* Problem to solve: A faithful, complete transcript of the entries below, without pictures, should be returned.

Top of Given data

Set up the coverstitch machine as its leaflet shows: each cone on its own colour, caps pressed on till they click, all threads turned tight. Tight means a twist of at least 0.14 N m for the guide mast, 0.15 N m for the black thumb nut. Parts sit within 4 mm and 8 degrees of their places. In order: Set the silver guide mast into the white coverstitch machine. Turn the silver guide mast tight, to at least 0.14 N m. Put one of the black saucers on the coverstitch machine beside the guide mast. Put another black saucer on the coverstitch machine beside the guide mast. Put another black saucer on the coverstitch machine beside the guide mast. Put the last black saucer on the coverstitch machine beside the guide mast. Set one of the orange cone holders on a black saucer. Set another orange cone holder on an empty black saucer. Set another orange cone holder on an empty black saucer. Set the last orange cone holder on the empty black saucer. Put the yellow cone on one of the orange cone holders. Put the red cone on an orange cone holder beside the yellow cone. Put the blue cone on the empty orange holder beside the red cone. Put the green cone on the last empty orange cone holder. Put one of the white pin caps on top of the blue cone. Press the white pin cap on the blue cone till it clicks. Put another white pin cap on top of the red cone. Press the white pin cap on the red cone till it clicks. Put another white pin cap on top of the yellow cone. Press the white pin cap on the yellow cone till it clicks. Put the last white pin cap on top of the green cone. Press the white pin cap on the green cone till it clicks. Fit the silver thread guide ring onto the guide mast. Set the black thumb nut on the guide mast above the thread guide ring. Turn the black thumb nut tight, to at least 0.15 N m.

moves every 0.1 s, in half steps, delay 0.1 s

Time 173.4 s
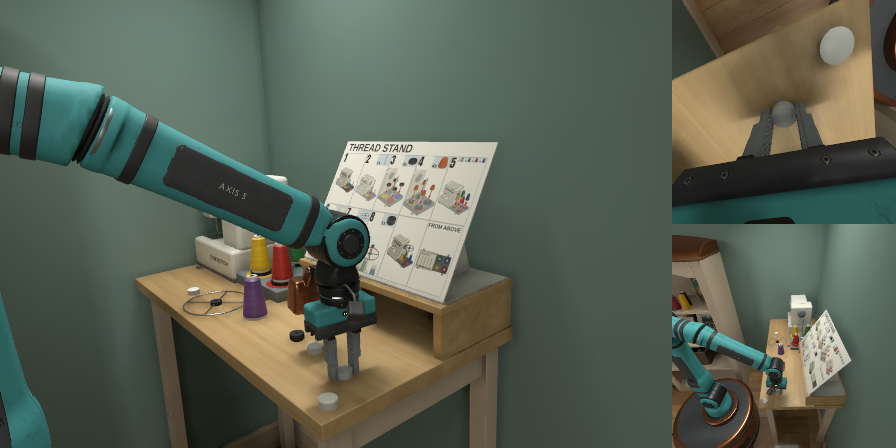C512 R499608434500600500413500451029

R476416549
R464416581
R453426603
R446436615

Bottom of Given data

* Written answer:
Set up the coverstitch machine as its leaflet shows: each cone on its own colour, caps pressed on till they click, all threads turned tight. Tight means a twist of at least 0.14 N m for the guide mast, 0.15 N m for the black thumb nut. Parts sit within 4 mm and 8 degrees of their places. In order: Set the silver guide mast into the white coverstitch machine. Turn the silver guide mast tight, to at least 0.14 N m. Put one of the black saucers on the coverstitch machine beside the guide mast. Put another black saucer on the coverstitch machine beside the guide mast. Put another black saucer on the coverstitch machine beside the guide mast. Put the last black saucer on the coverstitch machine beside the guide mast. Set one of the orange cone holders on a black saucer. Set another orange cone holder on an empty black saucer. Set another orange cone holder on an empty black saucer. Set the last orange cone holder on the empty black saucer. Put the yellow cone on one of the orange cone holders. Put the red cone on an orange cone holder beside the yellow cone. Put the blue cone on the empty orange holder beside the red cone. Put the green cone on the last empty orange cone holder. Put one of the white pin caps on top of the blue cone. Press the white pin cap on the blue cone till it clicks. Put another white pin cap on top of the red cone. Press the white pin cap on the red cone till it clicks. Put another white pin cap on top of the yellow cone. Press the white pin cap on the yellow cone till it clicks. Put the last white pin cap on top of the green cone. Press the white pin cap on the green cone till it clicks. Fit the silver thread guide ring onto the guide mast. Set the black thumb nut on the guide mast above the thread guide ring. Turn the black thumb nut tight, to at least 0.15 N m.

moves every 0.1 s, in half steps, delay 0.1 s

Time 173.4 s
C512 R499608434500600500413500451029

R476416549
R464416581
R453426603
R446436615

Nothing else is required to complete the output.